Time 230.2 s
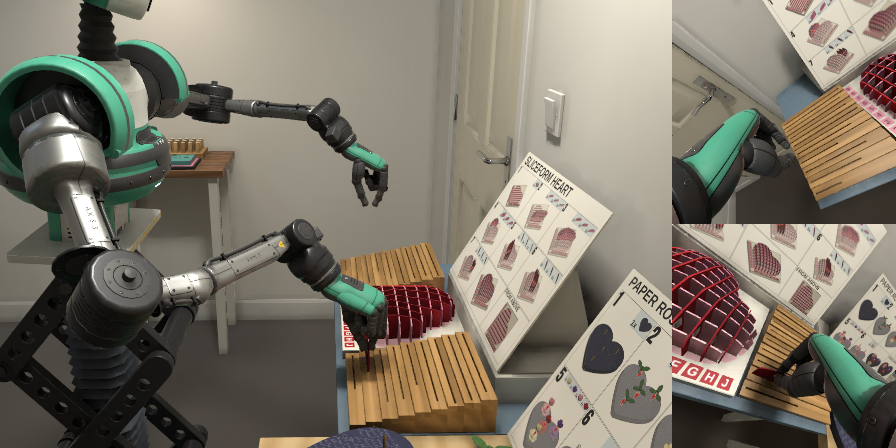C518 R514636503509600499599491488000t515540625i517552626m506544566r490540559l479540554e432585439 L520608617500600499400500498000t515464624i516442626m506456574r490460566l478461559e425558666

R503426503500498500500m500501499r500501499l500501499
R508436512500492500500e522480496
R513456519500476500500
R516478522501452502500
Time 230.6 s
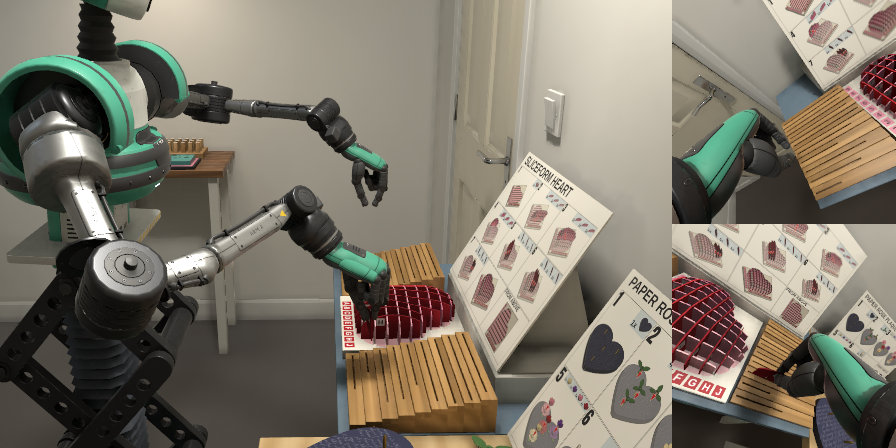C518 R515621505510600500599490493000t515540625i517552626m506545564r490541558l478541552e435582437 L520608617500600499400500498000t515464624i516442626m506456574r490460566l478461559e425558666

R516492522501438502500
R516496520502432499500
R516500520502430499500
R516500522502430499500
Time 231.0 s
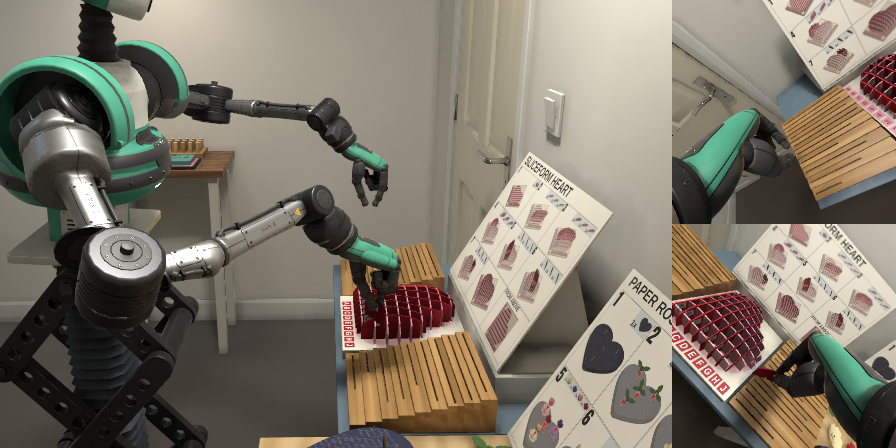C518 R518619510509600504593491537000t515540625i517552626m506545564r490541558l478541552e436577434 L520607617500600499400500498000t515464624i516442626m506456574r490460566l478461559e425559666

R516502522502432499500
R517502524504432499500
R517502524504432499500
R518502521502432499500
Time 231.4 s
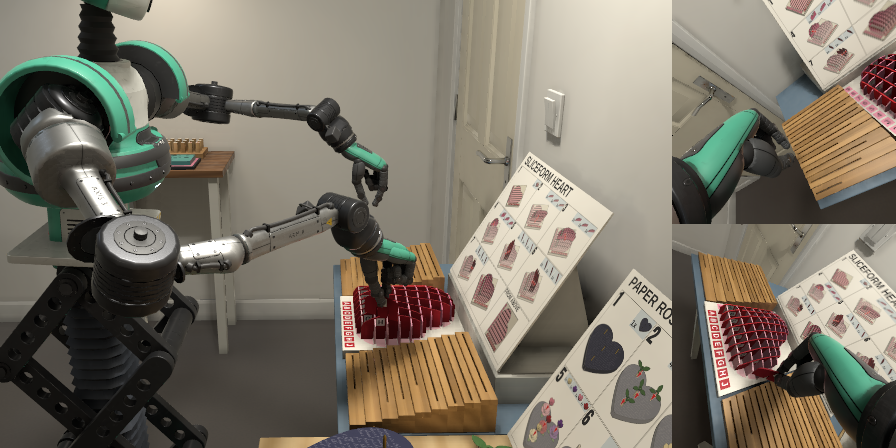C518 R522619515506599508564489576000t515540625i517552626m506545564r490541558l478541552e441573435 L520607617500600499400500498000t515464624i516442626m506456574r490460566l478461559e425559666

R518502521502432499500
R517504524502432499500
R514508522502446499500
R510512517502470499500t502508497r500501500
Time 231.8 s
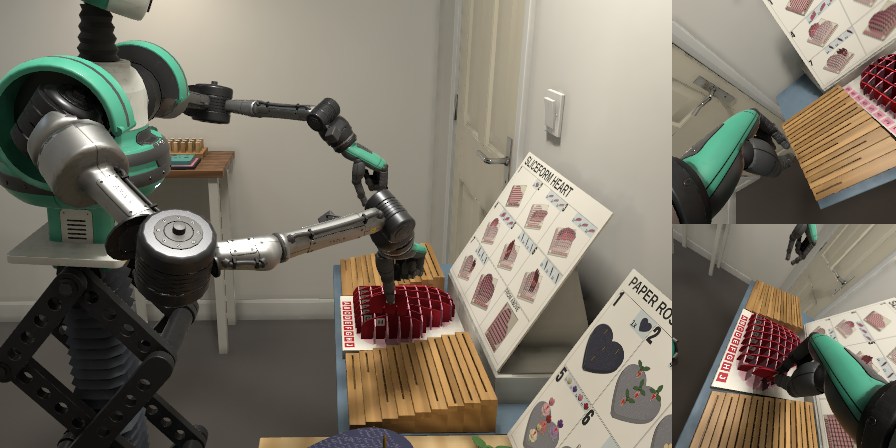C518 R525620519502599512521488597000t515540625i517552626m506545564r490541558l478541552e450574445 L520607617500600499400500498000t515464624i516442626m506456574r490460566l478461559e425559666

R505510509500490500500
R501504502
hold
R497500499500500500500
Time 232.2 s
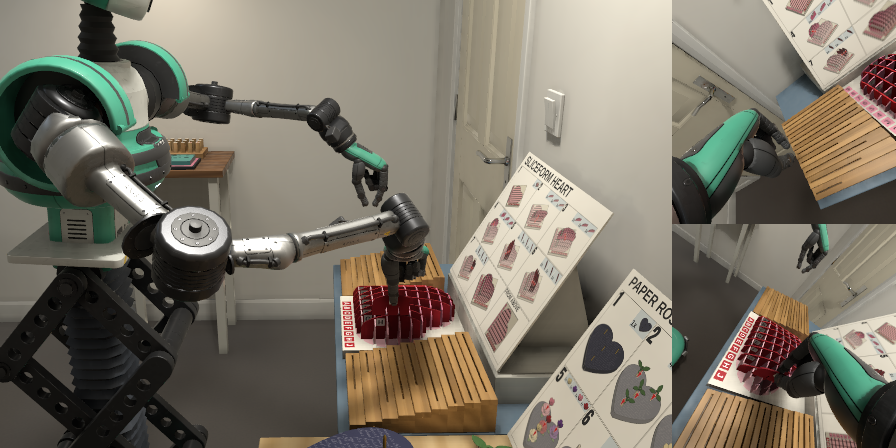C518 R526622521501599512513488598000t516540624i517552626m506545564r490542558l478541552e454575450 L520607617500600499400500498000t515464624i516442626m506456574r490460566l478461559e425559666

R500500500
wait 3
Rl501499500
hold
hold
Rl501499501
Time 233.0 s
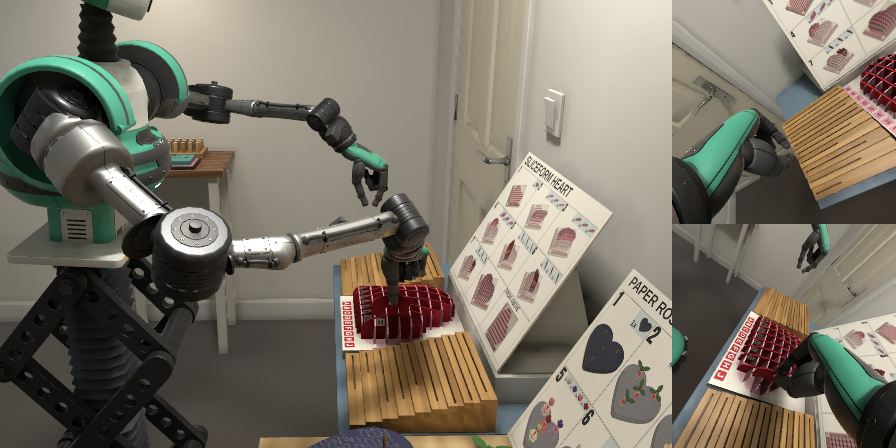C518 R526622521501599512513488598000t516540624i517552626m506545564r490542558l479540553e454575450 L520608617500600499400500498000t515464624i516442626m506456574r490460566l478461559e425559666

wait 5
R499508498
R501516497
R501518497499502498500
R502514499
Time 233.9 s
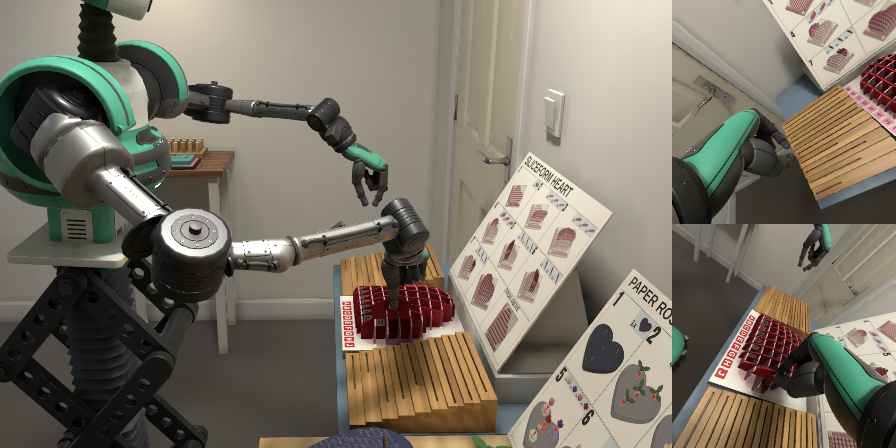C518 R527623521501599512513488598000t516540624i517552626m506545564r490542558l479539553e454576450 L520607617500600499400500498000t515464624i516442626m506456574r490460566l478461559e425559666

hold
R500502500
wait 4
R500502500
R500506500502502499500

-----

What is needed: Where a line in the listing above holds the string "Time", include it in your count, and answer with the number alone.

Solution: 8